After they placed their orders, Rook came right back to it. “It’s still the odd sock,” he said. “If someone’s going to prepare her whole life like your mother did for a concert career, she doesn’t just drop it. It’s like an athlete training for the Olympics only to walk away from the starting blocks to become a personal trainer. Great gig, but after all that sacrifice and training?”
“I hear you, but what about what Emile said about changing passions?”
“Uh, with all due respect?
Merde
. I refer you back to my Olympics versus personal trainer theory.

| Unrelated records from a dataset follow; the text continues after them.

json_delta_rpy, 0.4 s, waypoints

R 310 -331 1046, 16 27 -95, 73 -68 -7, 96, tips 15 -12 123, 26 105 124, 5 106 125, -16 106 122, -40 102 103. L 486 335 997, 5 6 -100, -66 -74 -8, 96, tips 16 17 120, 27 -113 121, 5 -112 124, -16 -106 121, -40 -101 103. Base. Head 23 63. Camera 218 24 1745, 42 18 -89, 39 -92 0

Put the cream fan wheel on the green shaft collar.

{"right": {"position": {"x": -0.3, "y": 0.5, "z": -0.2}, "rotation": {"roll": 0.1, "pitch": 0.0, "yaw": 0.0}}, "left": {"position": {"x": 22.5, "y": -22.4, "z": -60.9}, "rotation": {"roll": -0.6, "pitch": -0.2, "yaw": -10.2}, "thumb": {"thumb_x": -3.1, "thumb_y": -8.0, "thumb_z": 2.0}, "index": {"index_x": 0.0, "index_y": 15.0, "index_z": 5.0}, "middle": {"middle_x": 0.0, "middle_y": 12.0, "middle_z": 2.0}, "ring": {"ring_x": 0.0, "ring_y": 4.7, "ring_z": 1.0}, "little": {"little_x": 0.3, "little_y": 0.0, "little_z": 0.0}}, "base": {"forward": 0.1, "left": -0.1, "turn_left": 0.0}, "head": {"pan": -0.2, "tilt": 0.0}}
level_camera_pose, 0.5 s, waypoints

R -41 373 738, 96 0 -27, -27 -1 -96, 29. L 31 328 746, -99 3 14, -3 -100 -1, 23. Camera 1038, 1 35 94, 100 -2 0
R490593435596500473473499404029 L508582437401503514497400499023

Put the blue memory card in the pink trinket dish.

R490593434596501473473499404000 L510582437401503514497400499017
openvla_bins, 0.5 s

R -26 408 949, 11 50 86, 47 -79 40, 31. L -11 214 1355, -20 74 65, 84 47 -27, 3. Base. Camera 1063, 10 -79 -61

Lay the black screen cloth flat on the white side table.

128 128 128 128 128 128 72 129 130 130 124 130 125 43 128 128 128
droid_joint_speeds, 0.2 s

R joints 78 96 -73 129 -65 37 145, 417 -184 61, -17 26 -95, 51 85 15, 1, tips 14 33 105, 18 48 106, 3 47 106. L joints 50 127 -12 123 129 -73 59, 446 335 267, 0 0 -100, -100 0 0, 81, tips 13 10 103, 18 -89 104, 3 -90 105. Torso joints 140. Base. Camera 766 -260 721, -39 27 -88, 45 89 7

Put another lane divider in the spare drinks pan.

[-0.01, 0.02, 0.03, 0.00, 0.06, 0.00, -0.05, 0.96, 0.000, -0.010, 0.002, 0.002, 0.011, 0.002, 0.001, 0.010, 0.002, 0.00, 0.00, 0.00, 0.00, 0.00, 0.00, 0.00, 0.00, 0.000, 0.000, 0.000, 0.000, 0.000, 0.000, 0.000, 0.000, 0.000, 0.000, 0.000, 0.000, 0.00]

One’s a passion, the other is a J-O-B job.”
Heat said, “All right, maybe it wasn’t necessarily a passion, but you saw her face in those pictures. My mom was having a ball. And probably earning just enough money to make it hard to quit. Maybe the work got to become golden handcuffs.”
“Not that the subject of handcuffs doesn’t titillate me, but that’s also a hard sell. Responsible young woman turns into Paris Hilton in one summer? Doubtful.” His salad and her soup arrived. He took a bite of tender lentils and then continued, “Do you think she had something going with this Tyler Wynn?”
Heat put her fork down and leaned over her plate toward him. “You are talking about my mother.”